This method internally calls:
response_assignment.assignment_questionnaires
.find_by(used_in_round: round)
.questionnaire
This resulted in one query per response.
In Repo Y, both score pipelines precompute a
round -> max_question_score map with a single query before the
pipeline runs:
def precompute_max_q_scores
AssignmentQuestionnaire
.joins(:questionnaire)
.where(assignment_id: @assignment.id)
.pluck(:used_in_round, 'questionnaires.max_question_score')
.to_h
end
The result, for example {nil => 10, 1 => 10, 2 => 5}, is stored in
@max_q_score and used as a lookup inside accumulate:
max_score = total_wt * (@max_q_score[round] || @max_q_score[nil] || 1)
Sample Response
{
"type": "review_response_map",
"assignment_id": 1,
"reviewers": [
{ "id": 5, "user_id": 2, "name": "alice",
"full_name": "Alice Smith", "handle": "alice" }
],
"review_scores": { "5": { "1": { "3": 87.5 } } },
"avg_and_ranges": { "3": { "1": { "max": 92.0,
"min": 75.0,
"avg": 83.5 } } }
}
Feedback Report (feedback_response_map)
Produces the list of authors and the IDs of review responses that received author feedback, bucketed by round for varying-rubric assignments.
def source
Response
.joins(:response_map)
.where(
response_maps: { type: 'ReviewResponseMap',
reviewed_object_id: @assignment.id }
)
.order(created_at: :desc)
end
def grouper = ->(r) { [r.map_id, r.round] }
def initial_state = { seen: Set.new, round_1: [],
round_2: [], round_3: [], all: [] }
def accumulate(state, key, response)
return if state[:seen].include?(key)
state[:seen].add(key)
if @assignment.varying_rubrics_by_round?
case response.round
when 1 then state[:round_1] << response.id
when 2 then state[:round_2] << response.id
when 3 then state[:round_3] << response.id
end
else
state[:all] << response.id
end
end
Deduplication uses a Set, which gives O(1) lookup, rather than the
array-based seen_map_round_keys.include? from Repo X, which gives
O(n) lookup.
Authors are fetched once in finalize, not inside the stream.
End-to-End Execution Flow
The run method is inherited from BaseReport.
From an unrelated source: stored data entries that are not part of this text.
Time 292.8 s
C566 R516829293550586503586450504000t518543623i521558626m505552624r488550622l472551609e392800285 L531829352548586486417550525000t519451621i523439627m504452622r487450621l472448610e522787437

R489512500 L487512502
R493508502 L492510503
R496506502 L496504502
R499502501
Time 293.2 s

FeedbackReport never defines it.
Calling FeedbackReport.new(assignment).run triggers the following
sequence:
ReportsController
REPORT_CLASSES['feedback_response_map'].new(assignment).run
|
| (inherited from BaseReport)
v
BaseReport#run
|
|-- Step 1: state = initial_state
| => { seen: Set.new,
| round_1: [], round_2: [], round_3: [], all: [] }
|
|-- Step 2: source.find_each(batch_size: 500)
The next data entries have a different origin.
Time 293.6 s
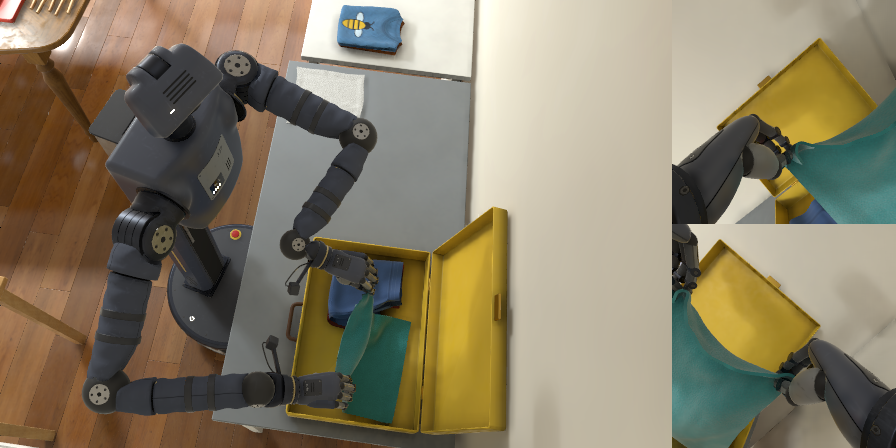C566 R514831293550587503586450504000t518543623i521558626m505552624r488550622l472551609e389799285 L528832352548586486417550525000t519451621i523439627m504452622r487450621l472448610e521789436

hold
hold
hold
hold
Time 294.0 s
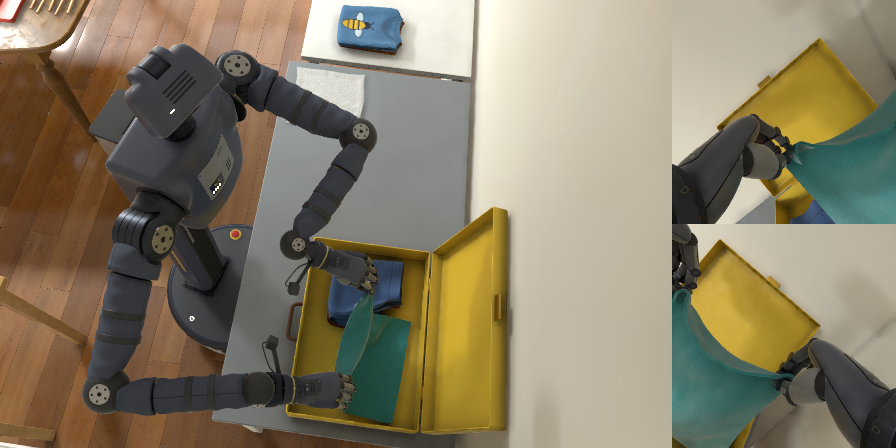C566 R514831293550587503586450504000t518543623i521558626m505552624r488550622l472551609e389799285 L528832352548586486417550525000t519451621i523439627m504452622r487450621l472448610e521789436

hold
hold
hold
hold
| => Response.joins(:response_map)
| .where(type: 'ReviewResponseMap',
| reviewed_object_id: assignment.id)
| .order(created_at: :desc)
| streams Response records newest-first, in batches
|
|-- Step 3: for each Response row:
| key = grouper.call(row)
| => [row.map_id, row.round] e.g. [42, 1]
|
| accumulate(state, key, row)
| => skip if state[:seen] already has [map_id, round]
| (keeps only the latest response per map per round
| because source is ordered newest-first)
| => otherwise: add key to :seen, then bucket row.id:
| round == 1 => state[:round_1] << row.id
| round == 2 => state[:round_2] << row.id
| round == 3 => state[:round_3] << row.id
| (or state[:all] if single-rubric assignment)
|
|-- Step 4: finalize(state)
=> fetch_authors (one query: teams -> users -> participants)
=> if varying_rubrics_by_round?
return { authors: [...],
review_response_ids: {
round_1: [...], round_2: [...], round_3: [...] } }
else
return { authors: [...],
review_response_ids: [...] }
The key point is that FeedbackReport only defines the four pieces
the pipeline needs:
sourcegrouperinitial_stateaccumulatefinalize
Ruby's inheritance mechanism means calling .run on a
FeedbackReport instance automatically executes
BaseReport#run, which calls back into FeedbackReport's
implementations of those methods.
Sample Response (varying rubrics)
{
"type": "feedback_response_map",
"authors": [{ "id": 7, "name": "bob", "full_name": "Bob Jones" }],
"review_response_ids": {
"round_1": [12, 15], "round_2": [18], "round_3": []
}
}
Teammate Review Report (teammate_review_response_map)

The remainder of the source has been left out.